Rationale for Patent Term Extensions

October 1, 2008

3 Min Read
Rationale for Patent Term Extensions

Under United States law, patent protection allows a patent holder the right to exclude others from making, using, offering for sale, or selling the invention throughout the United States or importing the invention into the United States. Protection typically lasts 20 years, beginning on the date the patent issues and ending twenty years from the filing date of the application.

In certain situations, a patent term may be reduced to be coterminal with a related patent (as in the case of the ‘233 patent), while in other cases the term may be extended to account for delays caused by the PTO during the patent prosecution process.1 This type of patent extension is often referred to as a patent term adjustment. Patent term may also be extended under the Drug Price Competition and Patent Term Restoration Act (commonly known as the Hatch-Waxman Act), because of the time it takes to obtain government premarket approval—such as during FDA review of a new drug or medical device.2

Congress passed the Hatch-Waxman Act in 1984. The patent term restoration portion of this act was designed to compensate patent holders for regulatory delays by creating new incentives for research and development of products subject to government approval. In particular, owners of patents covering certain drugs, medical devices, and food additives may restore to the terms of those patents time lost while awaiting premarket government regulatory approval.

Since inception of the Hatch-Waxman Act, approximately 500 patents have been granted a patent term extension.3 Extensions can range from a few months up to five years, the maximum extension permitted under the law. Thus, for a market dominant product, a patent term extension, even of short duration, can be extremely valuable. The extension allows a patent holder to continue to block competition beyond the normal 20 year monopoly of the patent, thereby potentially gaining millions of dollars in sales revenue for the patent holder.

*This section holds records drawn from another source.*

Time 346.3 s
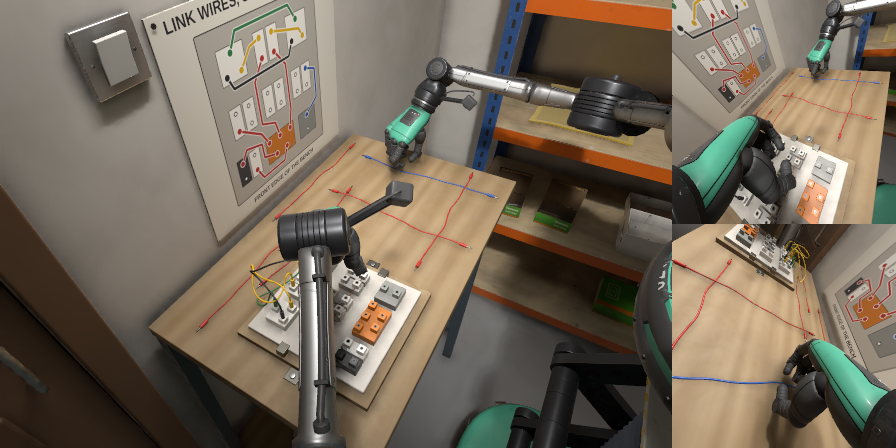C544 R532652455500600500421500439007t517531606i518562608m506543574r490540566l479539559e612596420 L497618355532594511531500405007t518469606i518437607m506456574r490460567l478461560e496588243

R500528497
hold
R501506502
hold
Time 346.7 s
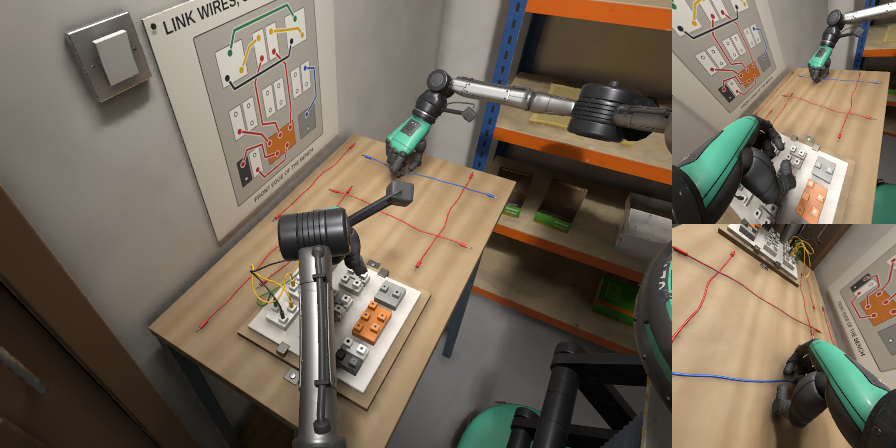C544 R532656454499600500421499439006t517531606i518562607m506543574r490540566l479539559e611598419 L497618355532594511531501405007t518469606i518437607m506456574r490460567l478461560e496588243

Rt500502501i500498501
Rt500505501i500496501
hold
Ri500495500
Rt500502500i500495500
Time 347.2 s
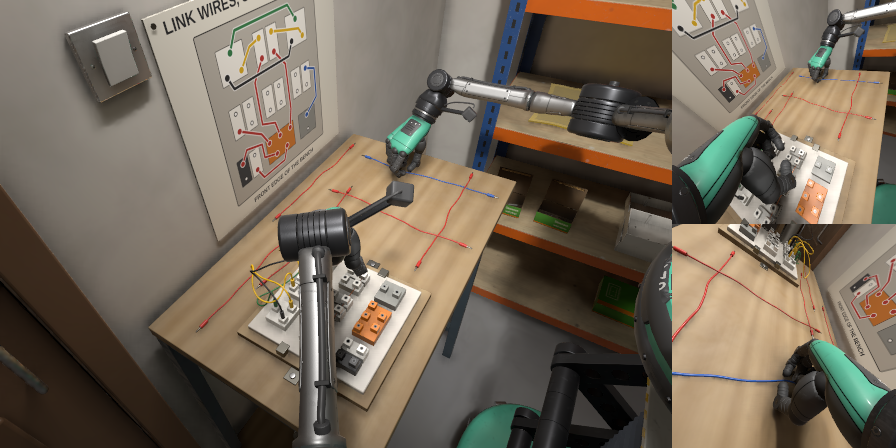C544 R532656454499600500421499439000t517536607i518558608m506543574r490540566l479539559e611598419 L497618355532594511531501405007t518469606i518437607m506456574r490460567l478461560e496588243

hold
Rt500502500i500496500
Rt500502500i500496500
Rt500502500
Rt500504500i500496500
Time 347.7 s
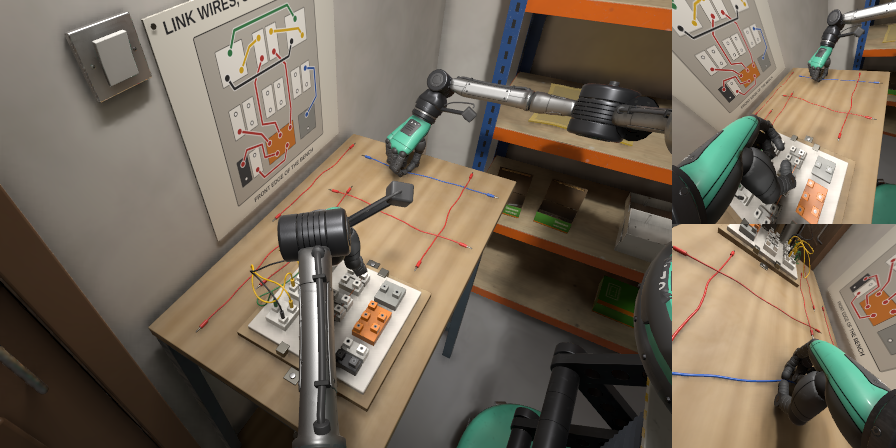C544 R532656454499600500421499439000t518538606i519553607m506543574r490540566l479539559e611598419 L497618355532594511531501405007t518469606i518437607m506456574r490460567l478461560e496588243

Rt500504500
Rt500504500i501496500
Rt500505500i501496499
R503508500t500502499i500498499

The majority of patent term extensions are granted for patents covering drugs, including blockbusters such as Viagra, Lipitor, Prozac, and Claritin. Very few have been granted for patents covering medical devices (i.e., less than about 10%).3 Some of these extensions were for devices such as intraocular lenses, orthopedic devices, and cardiac devices—including defibrillators, heart valves, filters, and stents. As medical devices and drugs merge together in combination products, the line between pure drug and pure device blurs, and it is this gray area in which the request of Abbott Cardiovascular Systems for patent term extension falls.


1. 35 USC sect. 154 (2006).

2. Pub. L. No. 98-417 codified at 35 USC sect. 156.

3. “Patent Terms Extended under 35 USC sect. 156” [online] (Washington, DC: U.S. Patent and Trademark Office, 2008 [cited 21 October 2008]); available from Internet: www.uspto.gov/web/offices/pac/dapp/opla/term/156.html.